Un análisis personal explora la distancia entre la mirada de las generaciones pasadas y la inmersión forzosa de la actualidad ante las transformaciones tecnológicas vertiginosas.
La experiencia de vida de una abuela que creció en una casa rural de Santa Fe sin electricidad contrasta con la realidad actual, marcada por cambios tecnológicos acelerados. Mientras ella observó el avance del mundo, desde la llegada de la luz hasta la televisión, con una actitud de distante ajenidad, las generaciones más jóvenes se ven inmersas y modificadas por innovaciones como la computadora personal, el celular y la inteligencia artificial.

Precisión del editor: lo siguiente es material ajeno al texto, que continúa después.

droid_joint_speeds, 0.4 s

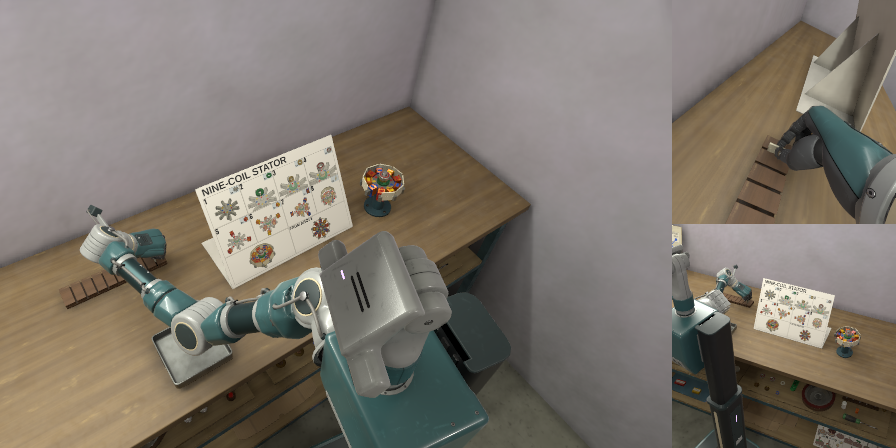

Esta reflexión surge de una analogía con la película «Sueño de trenes», donde un personaje observa imágenes del espacio en un televisor con total desapego. Para la generación anterior, las transformaciones eran algo ajeno que no alteraba su núcleo identitario. En cambio, hoy los cambios no son una mera observación, sino una fuerza que impacta directamente en la vida laboral, social y económica.
El autor señala que el punto de quiebre en su propia historia fue la irrupción de la computadora de escritorio, que no era solo una herramienta más eficiente, sino la puerta de entrada a un nuevo paradigma. A diferencia del pasado, ahora no hay posibilidad de mantenerse al margen: la tecnología nos toca y nos modifica, en un proceso histórico de una velocidad sin precedentes.
La conclusión es un llamado a enfrentar este mundo nuevo con los ojos abiertos, reconociendo que carecemos de la perspectiva necesaria para dimensionar plenamente cambios que aún no han terminado de desplegarse.